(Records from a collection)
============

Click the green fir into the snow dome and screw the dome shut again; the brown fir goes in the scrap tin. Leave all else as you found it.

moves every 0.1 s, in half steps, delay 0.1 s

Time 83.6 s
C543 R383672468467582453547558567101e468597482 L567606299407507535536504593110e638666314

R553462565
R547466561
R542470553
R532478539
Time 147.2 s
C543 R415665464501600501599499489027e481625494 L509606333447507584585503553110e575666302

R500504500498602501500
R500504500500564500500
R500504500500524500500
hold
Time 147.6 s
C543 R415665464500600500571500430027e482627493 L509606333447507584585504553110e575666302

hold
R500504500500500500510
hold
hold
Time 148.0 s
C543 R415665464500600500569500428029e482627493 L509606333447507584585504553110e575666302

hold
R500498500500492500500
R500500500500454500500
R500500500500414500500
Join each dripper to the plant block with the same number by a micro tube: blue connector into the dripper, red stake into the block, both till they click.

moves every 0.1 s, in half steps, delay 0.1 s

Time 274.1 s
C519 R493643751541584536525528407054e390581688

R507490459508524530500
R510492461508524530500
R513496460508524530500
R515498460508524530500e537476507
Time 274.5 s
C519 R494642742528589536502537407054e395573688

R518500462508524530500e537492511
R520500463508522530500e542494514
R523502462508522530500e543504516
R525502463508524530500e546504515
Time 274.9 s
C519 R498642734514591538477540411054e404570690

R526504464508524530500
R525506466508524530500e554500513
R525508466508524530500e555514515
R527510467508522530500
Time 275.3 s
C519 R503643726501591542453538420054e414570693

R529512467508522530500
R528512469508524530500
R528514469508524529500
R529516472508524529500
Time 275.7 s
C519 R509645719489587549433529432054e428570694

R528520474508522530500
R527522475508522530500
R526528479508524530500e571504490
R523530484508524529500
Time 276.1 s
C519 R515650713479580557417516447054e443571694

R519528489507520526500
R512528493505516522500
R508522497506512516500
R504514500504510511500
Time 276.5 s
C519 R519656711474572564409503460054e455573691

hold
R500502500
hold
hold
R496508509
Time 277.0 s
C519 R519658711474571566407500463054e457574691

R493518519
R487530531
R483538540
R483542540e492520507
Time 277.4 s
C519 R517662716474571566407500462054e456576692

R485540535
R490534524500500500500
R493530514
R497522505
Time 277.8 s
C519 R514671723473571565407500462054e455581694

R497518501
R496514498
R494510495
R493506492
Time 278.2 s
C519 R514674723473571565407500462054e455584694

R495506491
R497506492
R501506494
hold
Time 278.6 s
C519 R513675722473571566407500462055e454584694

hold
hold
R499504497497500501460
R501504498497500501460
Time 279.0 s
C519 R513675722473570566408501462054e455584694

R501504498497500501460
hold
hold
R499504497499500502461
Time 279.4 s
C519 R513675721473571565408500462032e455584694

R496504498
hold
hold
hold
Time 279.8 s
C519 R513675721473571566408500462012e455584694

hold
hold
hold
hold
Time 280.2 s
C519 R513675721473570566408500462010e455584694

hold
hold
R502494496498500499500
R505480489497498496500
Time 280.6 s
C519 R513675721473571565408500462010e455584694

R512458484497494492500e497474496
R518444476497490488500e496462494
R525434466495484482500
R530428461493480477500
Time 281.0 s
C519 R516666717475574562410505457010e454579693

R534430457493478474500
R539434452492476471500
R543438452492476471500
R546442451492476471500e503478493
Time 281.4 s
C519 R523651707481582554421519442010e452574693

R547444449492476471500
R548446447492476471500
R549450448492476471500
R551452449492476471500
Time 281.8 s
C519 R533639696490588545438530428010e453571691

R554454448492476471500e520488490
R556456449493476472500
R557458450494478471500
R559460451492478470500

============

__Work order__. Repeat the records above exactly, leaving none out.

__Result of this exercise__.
Click the green fir into the snow dome and screw the dome shut again; the brown fir goes in the scrap tin. Leave all else as you found it.

moves every 0.1 s, in half steps, delay 0.1 s

Time 83.6 s
C543 R383672468467582453547558567101e468597482 L567606299407507535536504593110e638666314

R553462565
R547466561
R542470553
R532478539
Time 147.2 s
C543 R415665464501600501599499489027e481625494 L509606333447507584585503553110e575666302

R500504500498602501500
R500504500500564500500
R500504500500524500500
hold
Time 147.6 s
C543 R415665464500600500571500430027e482627493 L509606333447507584585504553110e575666302

hold
R500504500500500500510
hold
hold
Time 148.0 s
C543 R415665464500600500569500428029e482627493 L509606333447507584585504553110e575666302

hold
R500498500500492500500
R500500500500454500500
R500500500500414500500
Join each dripper to the plant block with the same number by a micro tube: blue connector into the dripper, red stake into the block, both till they click.

moves every 0.1 s, in half steps, delay 0.1 s

Time 274.1 s
C519 R493643751541584536525528407054e390581688

R507490459508524530500
R510492461508524530500
R513496460508524530500
R515498460508524530500e537476507
Time 274.5 s
C519 R494642742528589536502537407054e395573688

R518500462508524530500e537492511
R520500463508522530500e542494514
R523502462508522530500e543504516
R525502463508524530500e546504515
Time 274.9 s
C519 R498642734514591538477540411054e404570690

R526504464508524530500
R525506466508524530500e554500513
R525508466508524530500e555514515
R527510467508522530500
Time 275.3 s
C519 R503643726501591542453538420054e414570693

R529512467508522530500
R528512469508524530500
R528514469508524529500
R529516472508524529500
Time 275.7 s
C519 R509645719489587549433529432054e428570694

R528520474508522530500
R527522475508522530500
R526528479508524530500e571504490
R523530484508524529500
Time 276.1 s
C519 R515650713479580557417516447054e443571694

R519528489507520526500
R512528493505516522500
R508522497506512516500
R504514500504510511500
Time 276.5 s
C519 R519656711474572564409503460054e455573691

hold
R500502500
hold
hold
R496508509
Time 277.0 s
C519 R519658711474571566407500463054e457574691

R493518519
R487530531
R483538540
R483542540e492520507
Time 277.4 s
C519 R517662716474571566407500462054e456576692

R485540535
R490534524500500500500
R493530514
R497522505
Time 277.8 s
C519 R514671723473571565407500462054e455581694

R497518501
R496514498
R494510495
R493506492
Time 278.2 s
C519 R514674723473571565407500462054e455584694

R495506491
R497506492
R501506494
hold
Time 278.6 s
C519 R513675722473571566407500462055e454584694

hold
hold
R499504497497500501460
R501504498497500501460
Time 279.0 s
C519 R513675722473570566408501462054e455584694

R501504498497500501460
hold
hold
R499504497499500502461
Time 279.4 s
C519 R513675721473571565408500462032e455584694

R496504498
hold
hold
hold
Time 279.8 s
C519 R513675721473571566408500462012e455584694

hold
hold
hold
hold
Time 280.2 s
C519 R513675721473570566408500462010e455584694

hold
hold
R502494496498500499500
R505480489497498496500
Time 280.6 s
C519 R513675721473571565408500462010e455584694

R512458484497494492500e497474496
R518444476497490488500e496462494
R525434466495484482500
R530428461493480477500
Time 281.0 s
C519 R516666717475574562410505457010e454579693

R534430457493478474500
R539434452492476471500
R543438452492476471500
R546442451492476471500e503478493
Time 281.4 s
C519 R523651707481582554421519442010e452574693

R547444449492476471500
R548446447492476471500
R549450448492476471500
R551452449492476471500
Time 281.8 s
C519 R533639696490588545438530428010e453571691

R554454448492476471500e520488490
R556456449493476472500
R557458450494478471500
R559460451492478470500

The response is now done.